Monetary policy in India would continue to be vigilant and pro-active in the context of any accentuation of global uncertainties that pose threats to growth and stability in the domestic economy. The domestic outlook continues to be favourable and would dominate the dynamic setting of monetary policy in the period ahead.
It is important to design monetary policy such that it protects growth by contributing to the maintenance of stability. Accordingly, while the stance of monetary policy would continue to reinforce the emphasis on price stability and well-anchored inflation expectations and thereby sustain the growth momentum, contextually, financial stability may assume greater importance in the months to come.
Recent developments in financial markets in India and potential uncertainties in global markets warrant a higher priority for managing appropriate liquidity conditions in the policy hierarchy at the current juncture.
The Reserve Bank will continue with its policy of active demand management of liquidity through appropriate use of the CRR stipulations and open market operations (OMO) including the MSS and LAF, using all the policy instruments at its disposal flexibly, as and when the situation warrants.
Barring the emergence of any adverse and unexpected developments in various sectors of the economy and keeping in view the current assessment of the economy including the outlook for inflation, the overall stance of monetary policy in the period ahead will broadly continue to be:
1) To reinforce the emphasis on price stability and well-anchored inflation expectations while ensuring a monetary and interest rate environment that supports export and investment demand in the economy so as to enable continuation of the growth momentum.
2) To re-emphasise credit quality and orderly conditions in financial markets for securing macroeconomic and, in particular, financial stability while simultaneously pursuing greater credit penetration and financial inclusion.
3) To respond swiftly with all possible measures as appropriate to the evolving global and domestic situation impinging on inflation expectations, financial stability and the growth momentum.
Bank Rate kept unchanged at 6.0 per cent.
Reverse Repo Rate and Repo Rate under LAF kept unchanged at 6.00 per cent and 7.75 per cent, respectively.
In view of the current macroeconomic and overall monetary and liquidity conditions, it has been decided to withdraw the ceiling of Rs. 3,000 crore on daily reverse repo under the LAF with effect from Monday, August 6, 2007. The Reserve Bank, however, retains the discretion to re-impose a ceiling as appropriate and has the flexibility to conduct repo/reverse repo auctions at a fixed rate or at variable rates as circumstances warrant.
The Reserve Bank retains the option to conduct overnight or longer term repo/reverse repo under the LAF depending on market conditions and other relevant factors.
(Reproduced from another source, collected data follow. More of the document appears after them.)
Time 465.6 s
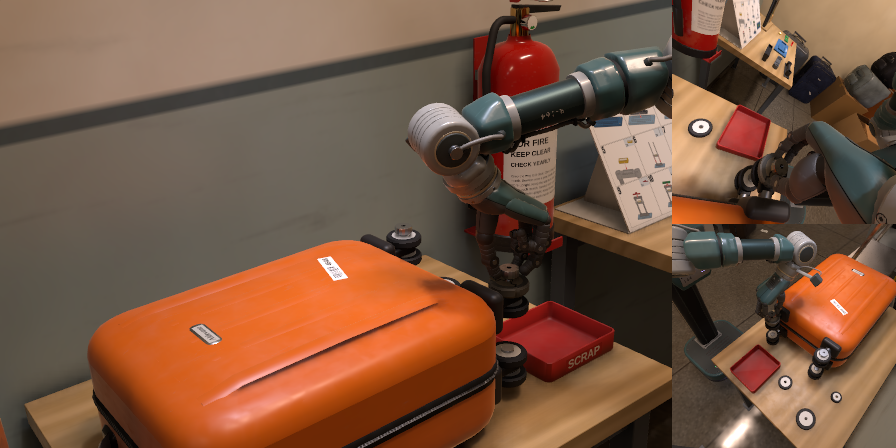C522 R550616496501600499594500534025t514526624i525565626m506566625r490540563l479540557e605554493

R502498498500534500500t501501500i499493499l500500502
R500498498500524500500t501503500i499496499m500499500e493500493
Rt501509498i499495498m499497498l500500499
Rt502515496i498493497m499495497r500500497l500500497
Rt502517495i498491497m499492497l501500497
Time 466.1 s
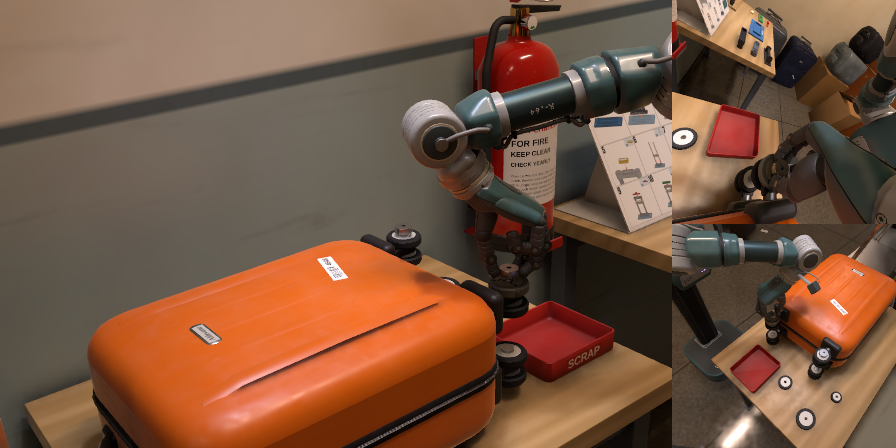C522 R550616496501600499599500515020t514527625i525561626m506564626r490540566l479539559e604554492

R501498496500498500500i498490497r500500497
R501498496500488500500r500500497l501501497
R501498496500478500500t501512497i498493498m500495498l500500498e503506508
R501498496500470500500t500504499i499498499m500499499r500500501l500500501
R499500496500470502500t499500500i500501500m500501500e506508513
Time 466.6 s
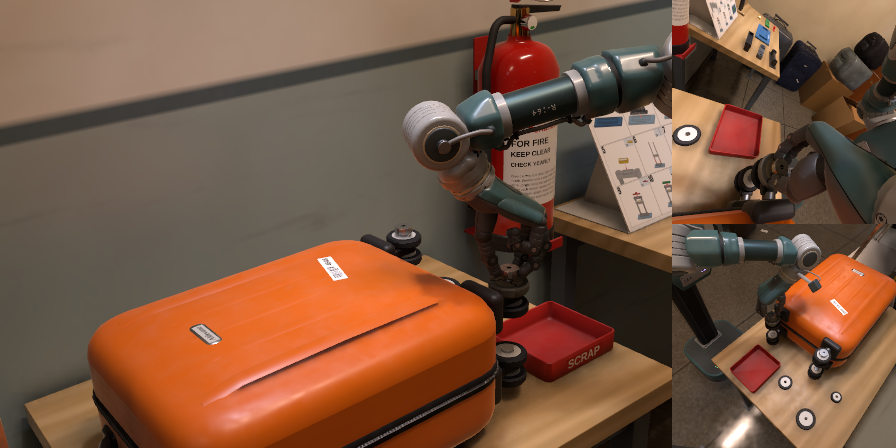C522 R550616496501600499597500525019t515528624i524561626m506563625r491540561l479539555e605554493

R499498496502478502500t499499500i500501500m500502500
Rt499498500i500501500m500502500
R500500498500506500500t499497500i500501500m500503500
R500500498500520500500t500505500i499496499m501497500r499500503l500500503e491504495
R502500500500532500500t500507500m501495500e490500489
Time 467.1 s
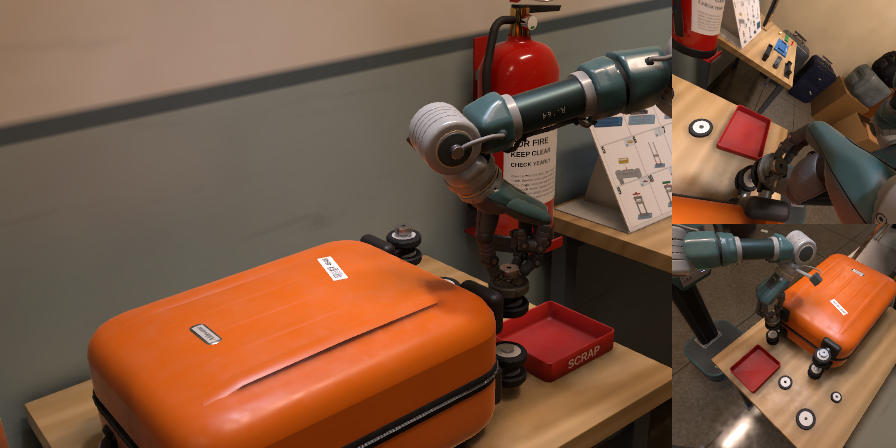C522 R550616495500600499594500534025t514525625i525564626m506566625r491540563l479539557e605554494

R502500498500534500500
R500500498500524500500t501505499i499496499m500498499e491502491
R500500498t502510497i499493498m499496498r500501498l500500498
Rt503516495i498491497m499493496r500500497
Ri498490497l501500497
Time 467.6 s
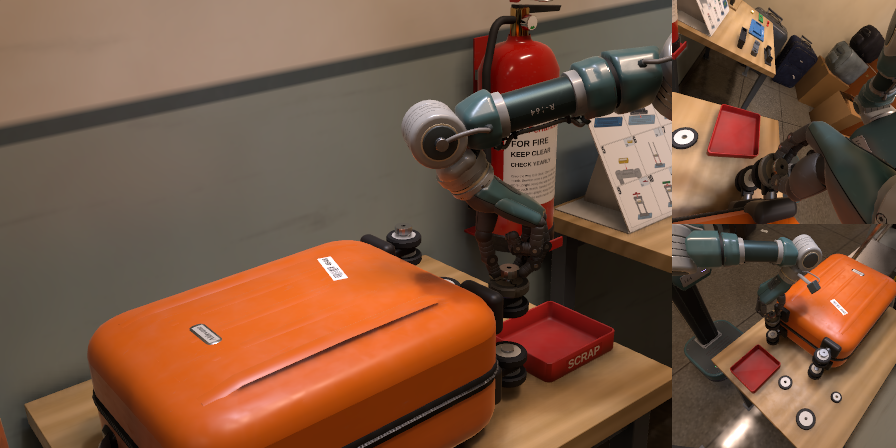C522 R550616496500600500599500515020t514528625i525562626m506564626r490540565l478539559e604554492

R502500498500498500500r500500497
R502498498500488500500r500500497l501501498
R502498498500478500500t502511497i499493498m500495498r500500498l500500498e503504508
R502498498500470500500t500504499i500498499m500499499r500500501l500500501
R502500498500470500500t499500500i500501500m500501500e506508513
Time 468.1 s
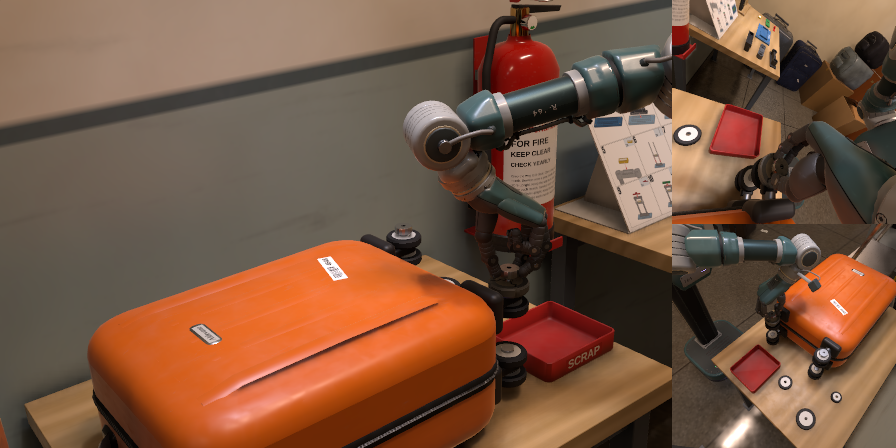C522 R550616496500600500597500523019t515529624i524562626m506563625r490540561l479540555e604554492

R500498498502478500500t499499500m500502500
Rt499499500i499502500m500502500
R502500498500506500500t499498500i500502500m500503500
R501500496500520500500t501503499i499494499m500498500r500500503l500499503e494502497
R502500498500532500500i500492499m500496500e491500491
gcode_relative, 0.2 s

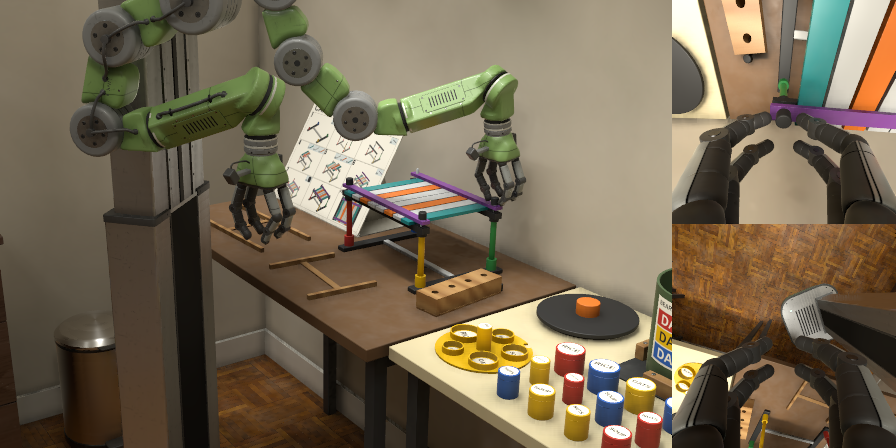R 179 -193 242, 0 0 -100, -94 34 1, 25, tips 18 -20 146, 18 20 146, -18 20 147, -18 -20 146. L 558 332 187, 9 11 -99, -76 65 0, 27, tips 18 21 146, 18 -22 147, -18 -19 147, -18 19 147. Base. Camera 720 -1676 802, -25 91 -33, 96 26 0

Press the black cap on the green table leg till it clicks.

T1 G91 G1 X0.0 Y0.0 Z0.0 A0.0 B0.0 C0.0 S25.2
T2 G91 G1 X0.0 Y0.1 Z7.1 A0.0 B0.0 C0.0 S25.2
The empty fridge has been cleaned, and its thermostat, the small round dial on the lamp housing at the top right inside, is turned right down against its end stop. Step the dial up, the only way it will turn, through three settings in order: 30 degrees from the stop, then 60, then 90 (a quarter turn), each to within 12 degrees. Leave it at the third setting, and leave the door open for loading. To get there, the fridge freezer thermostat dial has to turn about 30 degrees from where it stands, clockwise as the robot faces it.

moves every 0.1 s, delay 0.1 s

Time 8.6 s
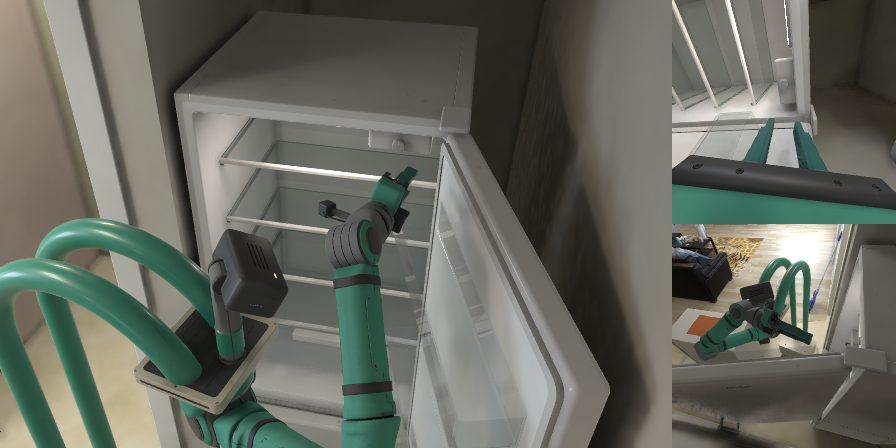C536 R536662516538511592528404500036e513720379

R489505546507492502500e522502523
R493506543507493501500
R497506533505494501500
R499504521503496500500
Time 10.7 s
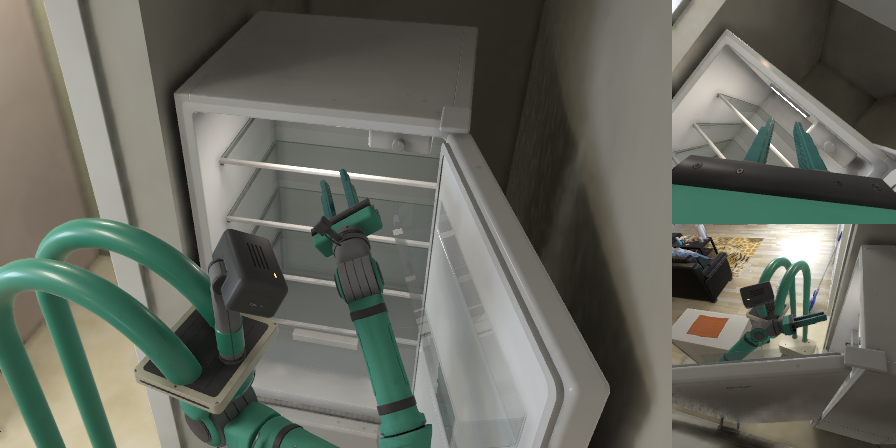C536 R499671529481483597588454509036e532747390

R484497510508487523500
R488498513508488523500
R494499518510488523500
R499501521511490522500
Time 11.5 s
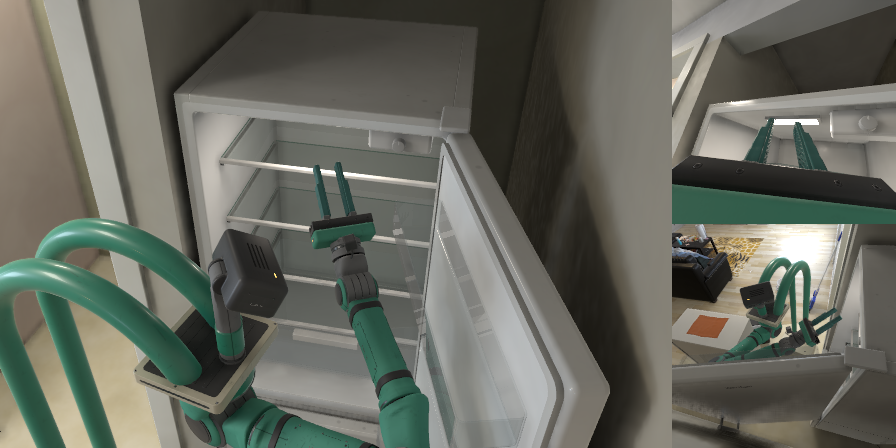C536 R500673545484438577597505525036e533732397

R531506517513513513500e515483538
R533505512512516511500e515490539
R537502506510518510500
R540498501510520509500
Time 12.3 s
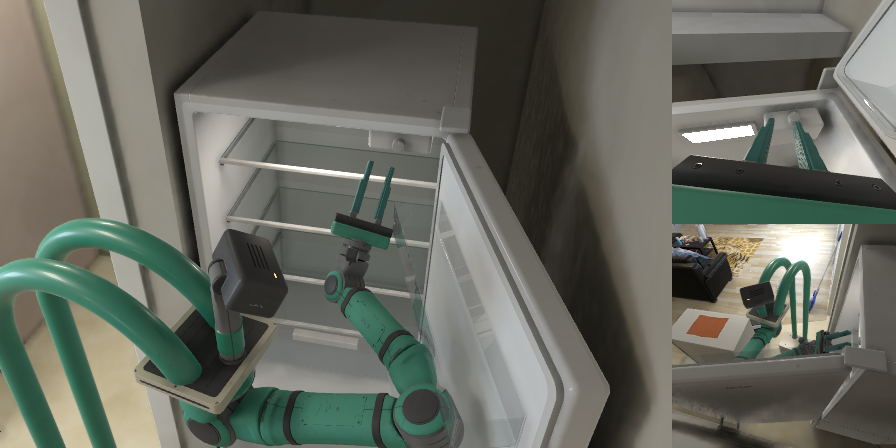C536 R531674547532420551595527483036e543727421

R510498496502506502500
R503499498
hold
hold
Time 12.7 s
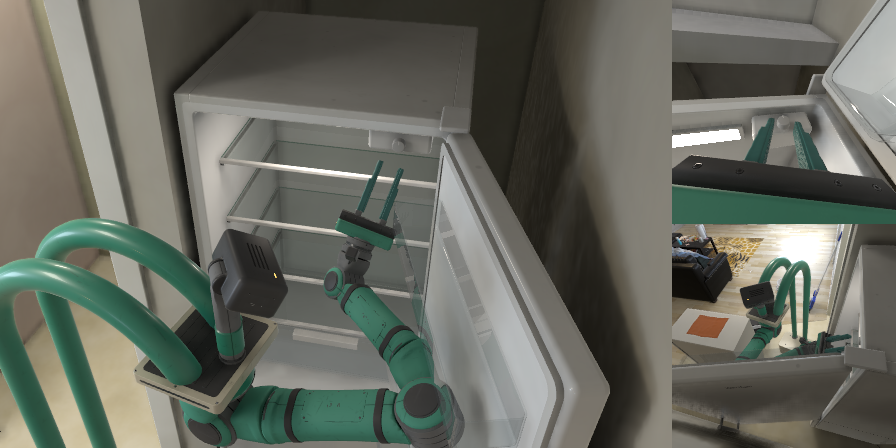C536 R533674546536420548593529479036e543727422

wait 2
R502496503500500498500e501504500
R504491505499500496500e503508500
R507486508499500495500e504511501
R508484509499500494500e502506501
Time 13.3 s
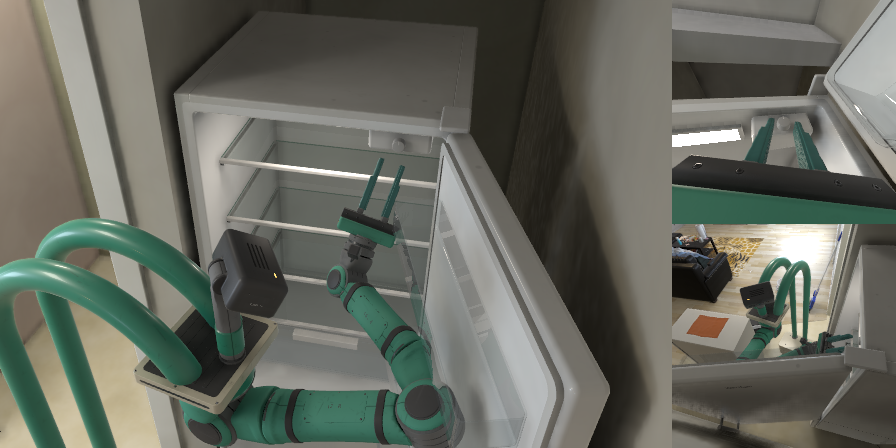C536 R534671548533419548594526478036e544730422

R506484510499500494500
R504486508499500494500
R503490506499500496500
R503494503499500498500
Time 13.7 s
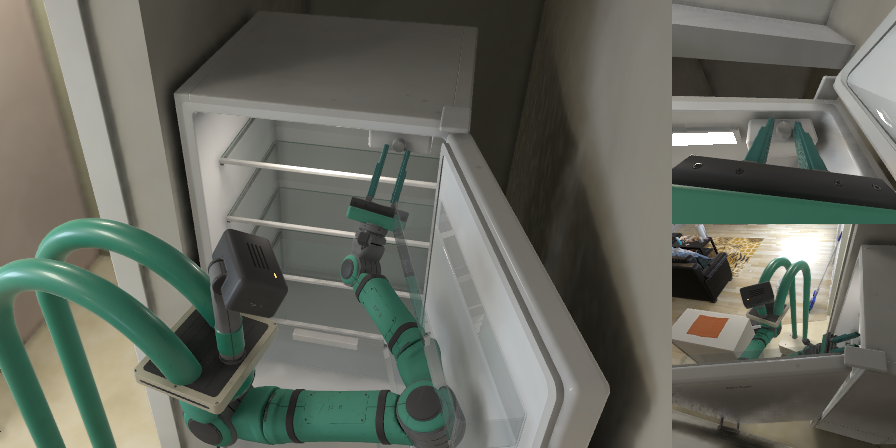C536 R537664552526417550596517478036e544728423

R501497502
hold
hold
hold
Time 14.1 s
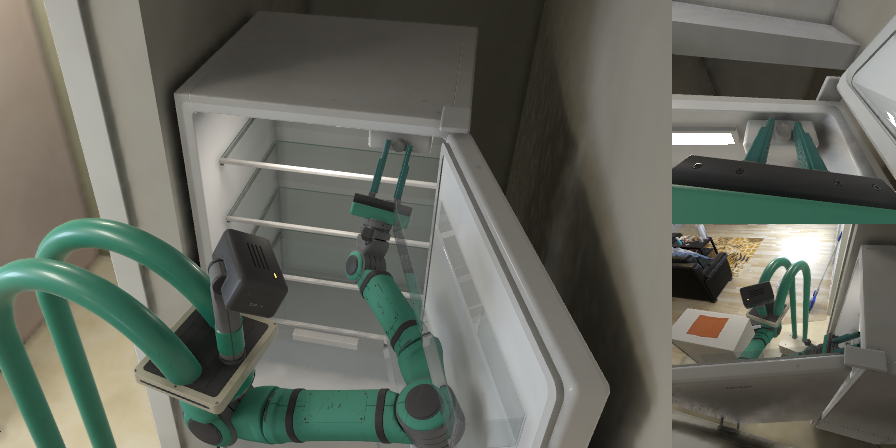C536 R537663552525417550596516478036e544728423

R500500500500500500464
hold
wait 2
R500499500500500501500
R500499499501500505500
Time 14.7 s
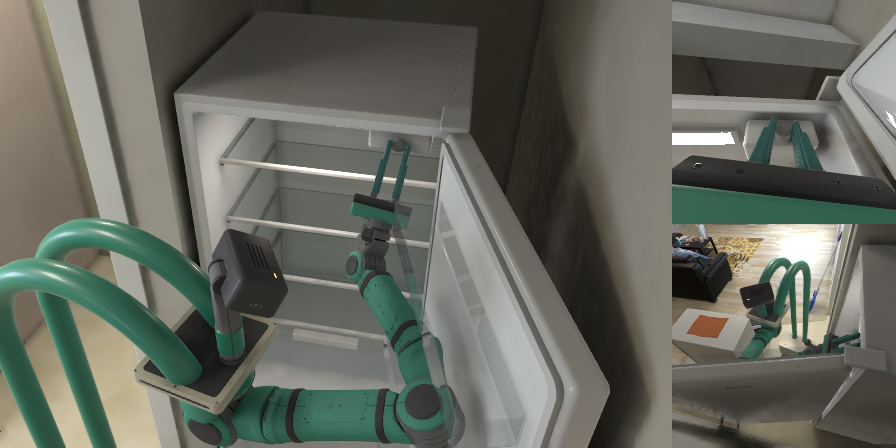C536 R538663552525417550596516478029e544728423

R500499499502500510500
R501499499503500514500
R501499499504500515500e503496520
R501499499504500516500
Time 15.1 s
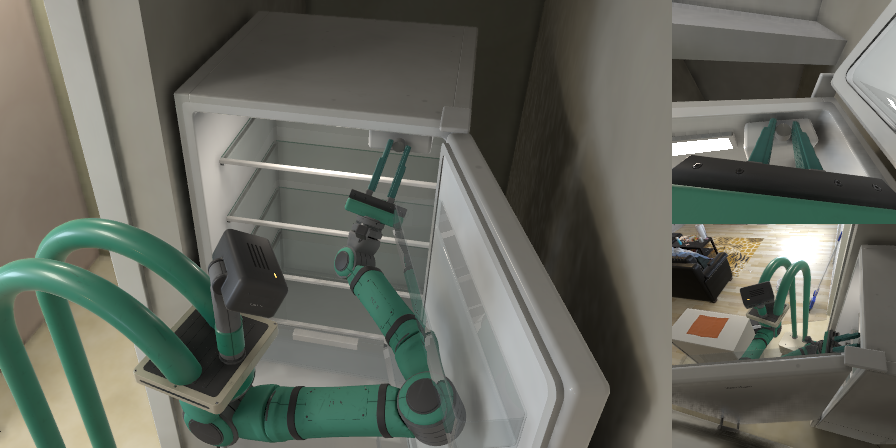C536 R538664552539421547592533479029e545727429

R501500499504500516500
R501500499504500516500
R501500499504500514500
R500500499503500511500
The Reserve Bank will continue to use this flexibility including the right to accept or reject tender(s) under the LAF, wholly or partially, if deemed fit, so as to make efficient use of the LAF in daily liquidity management.
The second LAF, which was introduced from November 28, 2005 and is conducted between 3.00 p.m. and 3.45 p.m. on a daily basis, is withdrawn with effect from Monday, August 6, 2007.
On a review of the current liquidity situation, it is considered desirable to increase the CRR by 50 basis points to 7.0 per cent with effect from the fortnight beginning August 4, 2007.
The Mid-Term Review of the Annual Policy Statement for the year 2007- 08 will be undertaken on October 30, 2007.